Fortunately for Trivium fans, Beaulieu is just as capable of writing while on the road. “We do a lot of writing on tour, so we’re always writing riff ideas in the dressing room and recording on our laptops or like showing each other riffs in the dressing room and kind of bouncing ideas off each other. We like to do that so we have a lot of… so we can kind of start the basic song ideas. We may not have the whole record by the time we get done, but at least having like a good chunk of anywhere from like four to six songs. A good number of tunes that start early on and during the touring and on the bus, we’ll just listen to songs on the speakers and throughout the tours, modify the riffs or add stuff to them or add parts to the song. It kind of gives us a little extra head start with putting the songs together, so by the time we get off the tour and it’s time to go work on the record, we can go into the rehearsal space and everyone’s already familiar with a good chunk of songs and we can get right into putting the songs together and go through all that and fine tuning them and then things change when the whole band is playing together, with the songs and the way they feel and everything like that and then modify that and once you do that everyone brings in new song ideas and keep adding to the songs we have…”

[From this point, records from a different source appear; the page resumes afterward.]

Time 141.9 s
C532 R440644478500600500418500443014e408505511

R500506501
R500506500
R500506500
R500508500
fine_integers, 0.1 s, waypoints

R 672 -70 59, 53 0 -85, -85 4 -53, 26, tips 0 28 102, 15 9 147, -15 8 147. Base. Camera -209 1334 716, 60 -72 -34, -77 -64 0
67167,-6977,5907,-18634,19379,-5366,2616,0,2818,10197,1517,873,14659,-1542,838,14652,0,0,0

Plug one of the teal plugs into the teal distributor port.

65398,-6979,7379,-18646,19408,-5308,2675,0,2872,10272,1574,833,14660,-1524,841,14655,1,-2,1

Beaulieu also commented on the concept behind ‘In Waves’, which one could be forgiven for interpreting as being about the recent tsunami disaster in Japan; “In waves” can mean a bunch of different things. Not just necessarily about an actual wave. It can be that things come in waves one after the other. I’m not really sure because Matt never… he’s doing this whole thing where he doesn’t want to explain the meaning of what anything means on the record, like the lyrics or the artwork or anything. He wants everyone to be able to get into the record and listen to the record and be able to form their own ideas and what the songs mean to them, instead of having someone else saying “This is what the song means!” and then not be able to make the song their own, the way it means to them. A lot of the stuff he just kind of wrote a lot and it flowed out and he didn’t really have a definite meaning of what it’s supposed to actually mean, because it just kind of came out. A lot of stuff was inspired by visual art and movies and stuff and not necessarily inspired by music. It could mean a lot of things and I just think that everything with the record, everyone will hopefully form their own… kind of what it means to them and make it more personal to them when they listen to it. I couldn’t even really tell you because Matt hasn’t even told me what most of the shit means, so I kind of have to do the same thing.”